Sweat Equity Shares are the equity shares issued by the company to its employees or directors at a discount or for a consideration other than cash for providing know how or making available rights in the nature of intellectual property rights (IPR) or value additions, by whatever name called. Section 79A of the Companies Act, 1956 permits a company to issue sweat equity shares of a company subject to the guidelines to be issued in this regard.
Sweat equity shares are basically given to a company’s employees on favourable terms, in recognition of their work. It usually takes the form of giving options to employees to buy shares of the company, so they become part owners and participate in the profits, apart from salary. Basically when a startup company forms it engages the best talent/employees, who bring in their IPR and know-how, skills and expertise with them, which eventually makes value addition for the company. Such employees are awarded with Sweat Equity as an incentive to join and stick to the company.
It doesn’t not matter whether a company’s shares are listed in the stock exchange or not, it can still issue such shares.

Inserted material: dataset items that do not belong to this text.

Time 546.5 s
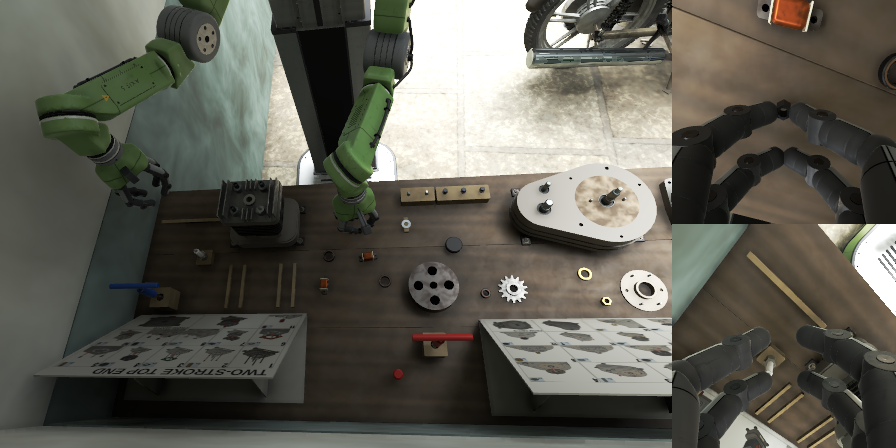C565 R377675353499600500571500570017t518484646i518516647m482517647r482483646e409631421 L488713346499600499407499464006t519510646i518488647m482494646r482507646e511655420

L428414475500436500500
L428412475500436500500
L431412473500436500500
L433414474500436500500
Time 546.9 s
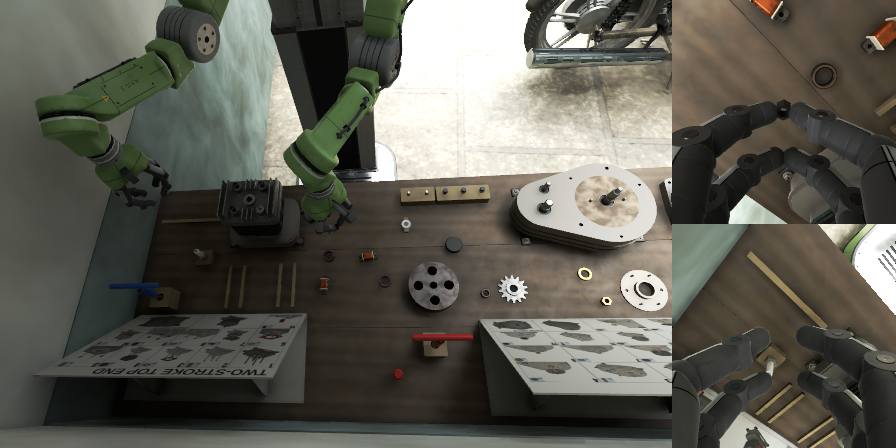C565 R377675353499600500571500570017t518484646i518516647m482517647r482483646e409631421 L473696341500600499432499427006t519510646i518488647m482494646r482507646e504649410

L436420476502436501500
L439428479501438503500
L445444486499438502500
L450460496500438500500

- In the case of a company whose equity shares are not listed on any recognised stock exchange, sweat equity shares can be issued in accordance with certain guidelines.

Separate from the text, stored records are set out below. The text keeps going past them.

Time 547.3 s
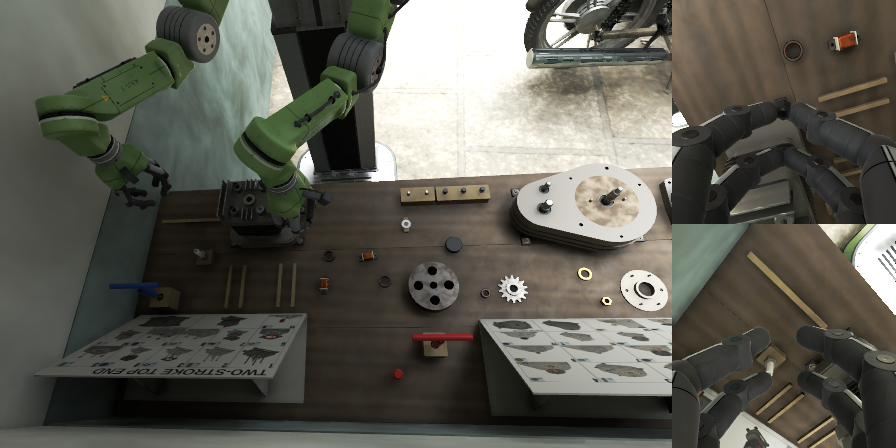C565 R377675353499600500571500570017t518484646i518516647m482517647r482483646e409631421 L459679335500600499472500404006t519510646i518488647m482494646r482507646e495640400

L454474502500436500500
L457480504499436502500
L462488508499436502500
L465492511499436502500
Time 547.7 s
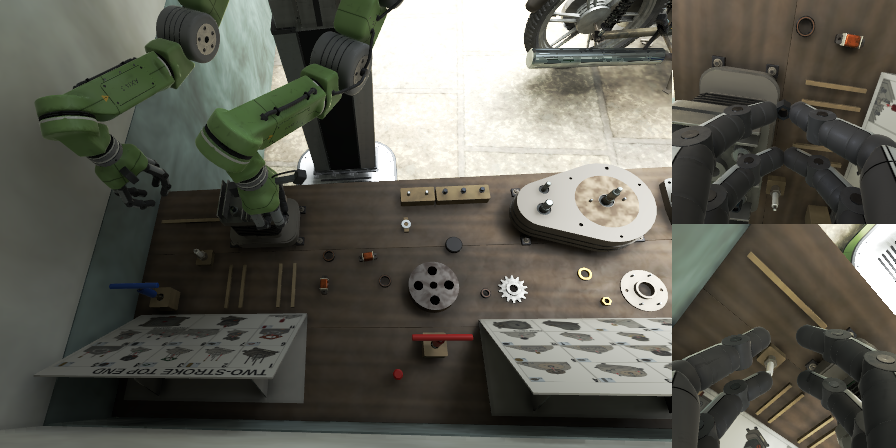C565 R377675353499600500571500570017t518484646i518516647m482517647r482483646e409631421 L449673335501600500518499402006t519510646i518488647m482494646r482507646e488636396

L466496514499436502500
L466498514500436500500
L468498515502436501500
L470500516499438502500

- In the case of unlisted companies, sweat equity shares cannot be issued before one year of commencement of operations. Moreover, such companies cannot issue more than 15 percent of the paid-up capital in a year or shares with a value of more than Rs 5 crores whichever is higher except with the prior approval of the central government.
Section 79A of the Companies Act stipulates that
- The issue of sweat equity shares should be authorized by a special resolution of the General Meeting.
- The number of shares to be issued, its current market rate, consideration, if any and the class of persons to whom it is proposed to be issued.
- At the time of issue, the company ought to have completed at least one year of is commencement of business.
- The shares issued of a company whose shares are listed in the stock exchange should adhere to the norms of the SEBI.
In other words, Sweat equity shares are no different from employee stock options (ESOPs) with a one year vesting period. It is essential when a company is formed, to assure the financial investors that the knowhow providers will stay on, or for a start-up with limited resources to attract highly-qualified professionals to join the team as long-term stakeholders. But still there are fine lines between ESOPs & Sweat Equity Shares. Let us see what these gaps are;
Taxation & Tax Planning for Sweat Equity Shares:
As per Section 17(2)(vi) of Income-tax Act, 1961 the value of any sweat equity shares allotted or transferred, by the employer, or former employer, free of cost or at concessional rate to the employee is taxable as perquisite.
In case such shares are transferred/sold by the employee within a period of 12 months from the date of allotment, then such gains will be treated as Short Term Capital Gains (STCG) and in that case STCG tax is charged at the rate of 15 per cent. If such shares are transferred/sold after holding for a period of 12 months then such gains will be treated as Long term Capital Gains (LTCG). For LTCG, if the shares are of listed companies and transferred/sold on a recognised Stock Exchange after payment of Securities Transaction Tax then there is no LTCG tax, but shares of unlisted companies are subject to a cut at 10 per cent tax.
In order to avoid such Capital Gains Tax impact, employees can resort to gifting the same shares to the members of the family who does not have the taxable income. As there is no gift tax levy, there is no tax on such gifts. Subsequently when such shares are transferred by such family members will not suffer capital gains to the exempt of their basic exemption limit.